Programming Enigma Puzzles

Enigma 1059: Century break

From New Scientist #2215, 4th December 1999 [link]

At snooker a player scores 1 point for potting one of the 15 red balls, but scores better for potting any of the 6 coloured balls: 2 points for yellow, 3 for green, 4 for brown, 5 for blue, 6 for pink and 7 for black.

Davies potted his first red ball, followed by his first coloured ball, then his second red ball, and so on until he had potted all 15 red balls, each followed by a coloured ball.

After potting 15 red balls and 15 coloured balls, Davies had scored exactly 100 points; but it was interesting because in calling his score after each pot the referee had called every perfect square between 1 and 100.

Question 1: If in achieving this Davies had potted as few different colours as possible, which of the coloured balls would he have potted?

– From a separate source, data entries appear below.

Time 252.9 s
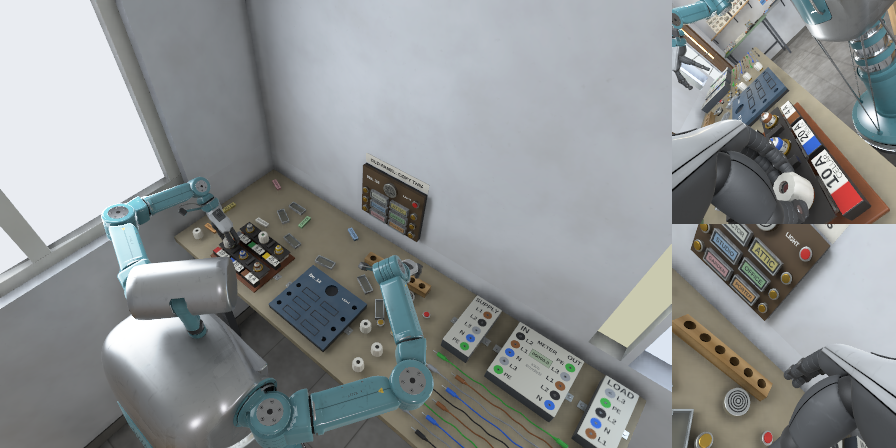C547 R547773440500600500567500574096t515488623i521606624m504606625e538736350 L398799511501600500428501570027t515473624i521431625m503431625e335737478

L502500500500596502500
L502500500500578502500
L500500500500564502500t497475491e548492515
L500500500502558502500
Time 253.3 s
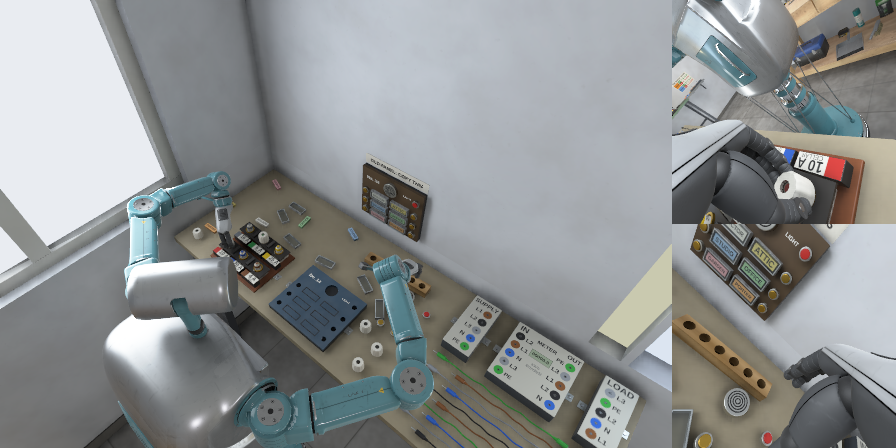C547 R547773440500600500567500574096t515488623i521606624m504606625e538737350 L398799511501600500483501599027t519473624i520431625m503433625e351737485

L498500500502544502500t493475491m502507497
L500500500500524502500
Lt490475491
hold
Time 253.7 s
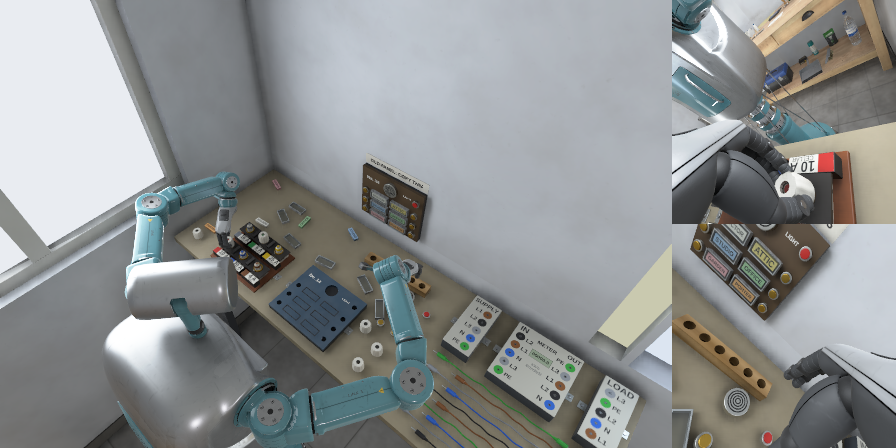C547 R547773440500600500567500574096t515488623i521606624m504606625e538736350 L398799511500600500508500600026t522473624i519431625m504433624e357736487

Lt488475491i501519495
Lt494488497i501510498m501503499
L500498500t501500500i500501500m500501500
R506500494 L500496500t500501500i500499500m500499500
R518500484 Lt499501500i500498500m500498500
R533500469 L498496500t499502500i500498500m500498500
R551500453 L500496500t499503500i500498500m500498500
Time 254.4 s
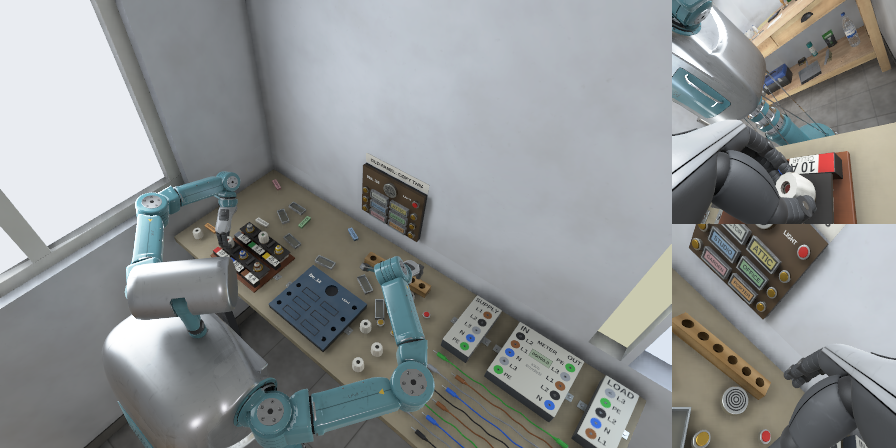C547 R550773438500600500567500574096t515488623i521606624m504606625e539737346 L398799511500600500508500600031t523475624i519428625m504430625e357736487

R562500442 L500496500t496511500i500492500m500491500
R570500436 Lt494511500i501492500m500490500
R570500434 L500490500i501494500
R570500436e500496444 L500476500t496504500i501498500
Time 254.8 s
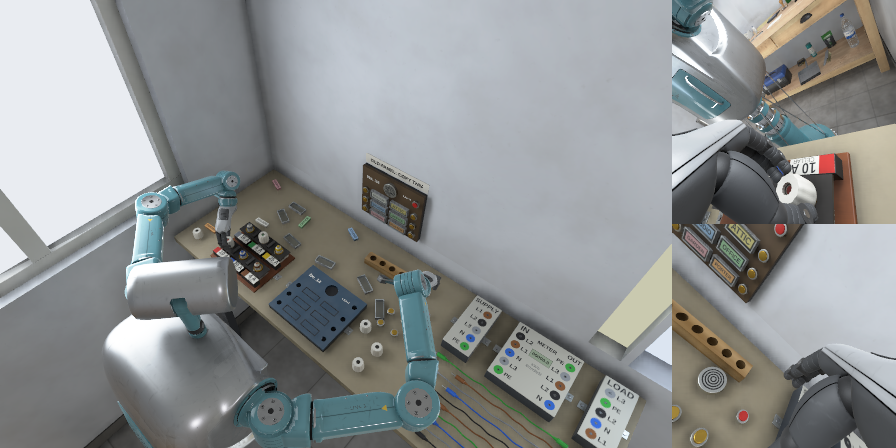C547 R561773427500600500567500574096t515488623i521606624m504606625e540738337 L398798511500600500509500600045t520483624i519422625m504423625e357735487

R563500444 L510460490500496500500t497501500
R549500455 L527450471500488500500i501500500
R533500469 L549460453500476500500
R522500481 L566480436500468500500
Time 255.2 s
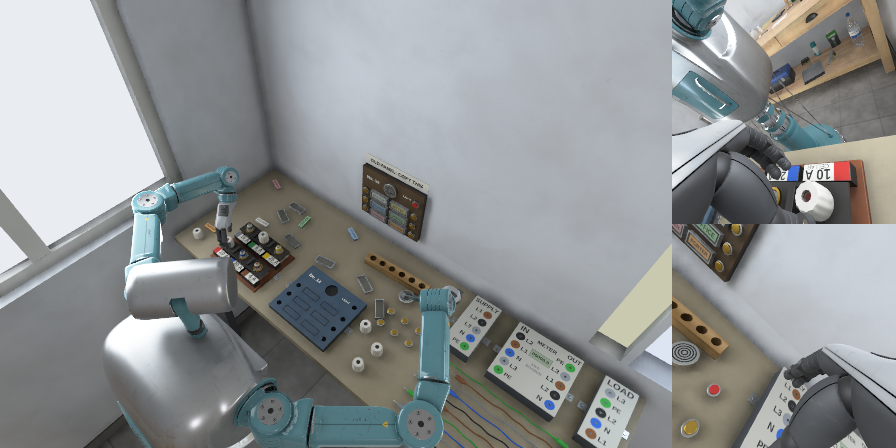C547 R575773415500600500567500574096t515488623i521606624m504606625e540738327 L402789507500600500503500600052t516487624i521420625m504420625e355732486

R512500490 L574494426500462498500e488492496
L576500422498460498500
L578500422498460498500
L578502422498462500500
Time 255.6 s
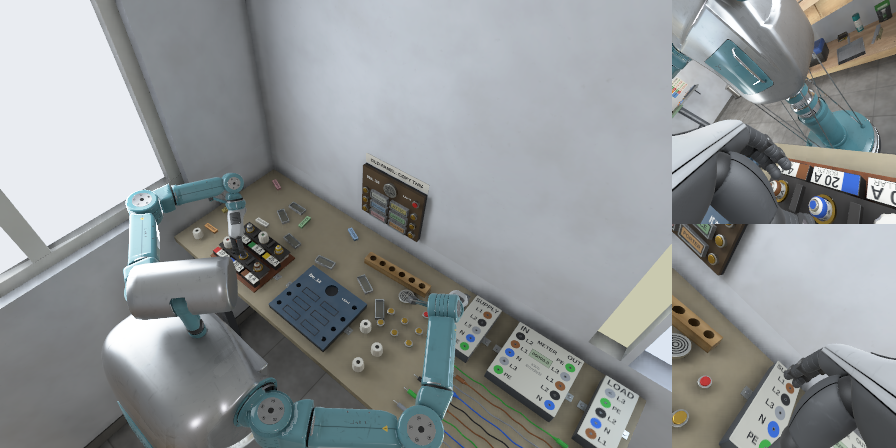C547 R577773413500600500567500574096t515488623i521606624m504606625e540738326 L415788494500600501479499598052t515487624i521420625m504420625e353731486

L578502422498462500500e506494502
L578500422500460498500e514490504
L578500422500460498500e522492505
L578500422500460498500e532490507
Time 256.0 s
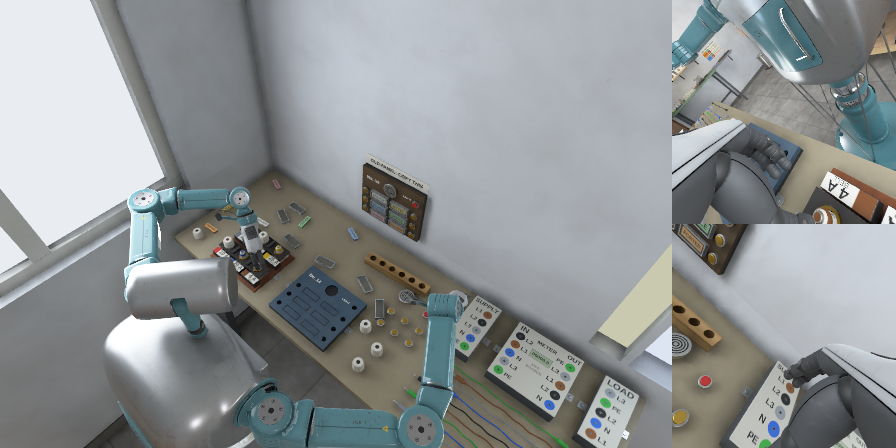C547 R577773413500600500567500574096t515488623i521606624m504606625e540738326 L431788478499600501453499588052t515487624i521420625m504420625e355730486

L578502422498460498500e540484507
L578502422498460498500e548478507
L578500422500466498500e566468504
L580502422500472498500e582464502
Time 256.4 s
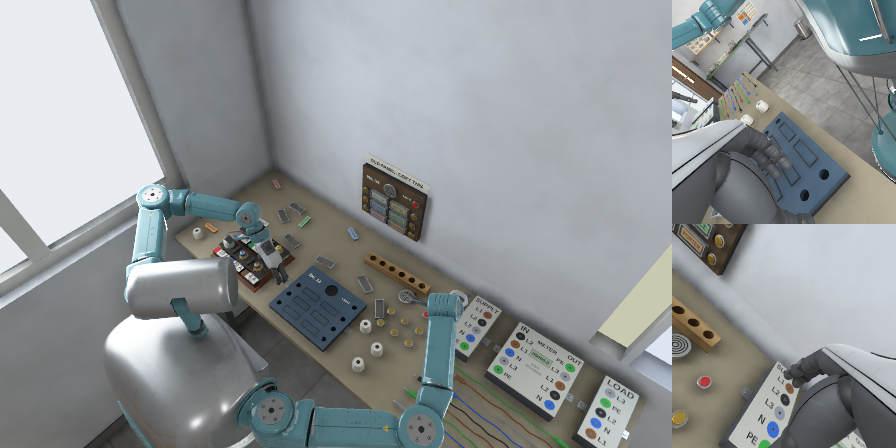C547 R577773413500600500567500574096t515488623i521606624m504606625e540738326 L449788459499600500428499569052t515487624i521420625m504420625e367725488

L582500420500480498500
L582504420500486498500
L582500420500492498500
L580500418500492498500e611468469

In fact Davies had brought a greater variety to the choice of coloured balls potted: for instance the 2nd, 5th, 8th, 11th and 14th coloured balls potted were all different and if I told you what they were you could deduce with certainty which ball was potted on each of his other pots.

Question 2: What (in order) were the 2nd, 5th, 8th, 11th and 14th coloured balls potted?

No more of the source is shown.